Material und Methoden: Alle Patienten, die zwischen 02/09 und 08/2013 unter Verwendung von Neuronavigation an Schädelbasis-Tumoren mit Beteiligung von Orbita, Nervus opticus oder dem Sinus cavernosus operiert wurden, wurden in die Studie eingeschlossen. Das Baseline-Computertomogramm zur Neuronavigation wurde nach Positionierung der Patienten mit einem intraoperativem Scanner mit beweglicher Gantry erstellt und mit der präoperativen Bildgebung fusioniert. Danach wurde der Tumor navigationsgestützt mikrochirurgisch entfernt – zum Abschluss der Resektion wurde nach Maßgabe des Operateurs in ausgewählten Fällen eine zweite Computertomographie intraoperativ zur Resektionskontrolle durchgeführt. Nach Überspielen in die Navigation wurde hiernach die OP-Strategie angepasst und gegebenenfalls die Resektion weitergeführt.

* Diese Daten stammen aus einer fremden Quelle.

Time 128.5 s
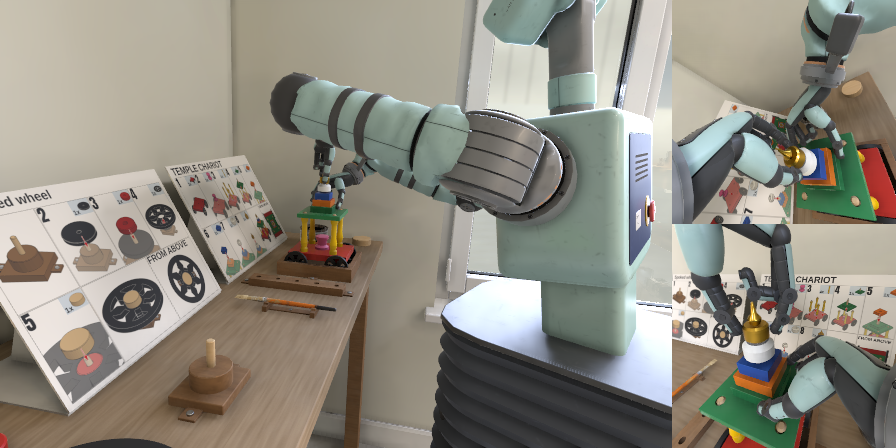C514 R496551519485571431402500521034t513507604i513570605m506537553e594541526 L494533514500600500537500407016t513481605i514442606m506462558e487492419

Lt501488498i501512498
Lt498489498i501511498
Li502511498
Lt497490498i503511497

Ergebnisse: 29 Patienten (Meningeom WHO I: n=23, andere Histologie: n=6) wurden in die Auswertung eingeschlossen. Die häufigsten Symptome bei Aufnahme in die Klinik waren Visusverlust und Exopthalmus. Der Baseline-CT-Scan konnte bei allen Patienten innerhalb von 15 Minuten durchgeführt werden. Die CT-Daten wurden für die Neuronavigation mit dem präoperativen MRT und (in 11 Fällen) zusätzlich mit einem DOTATATE-PET-CT fusioniert. Eine intraoperative CT-Resektionskontrolle wurde in 22 Fällen angefertigt. Die intraoperative Bildgebung änderte das operative Vorgehen in 50% der Fälle, da die iCT in situ nicht klar einsehbare residuale Tumoranteile (v. a. knöcherne Tumoranteile) nachwies oder zeigte, dass das präoperative OP-Ziel (z. B. knöcherne Dekompression des N. opticus) nicht erreicht war; in diesen Fällen wurde die Resektion weitergeführt. In den übrigen Patienten wurde die Operation wie geplant beendet, da die iCT die Einschätzung des Operateurs bezüglich des Tumor-Resektions-Status bestätigte.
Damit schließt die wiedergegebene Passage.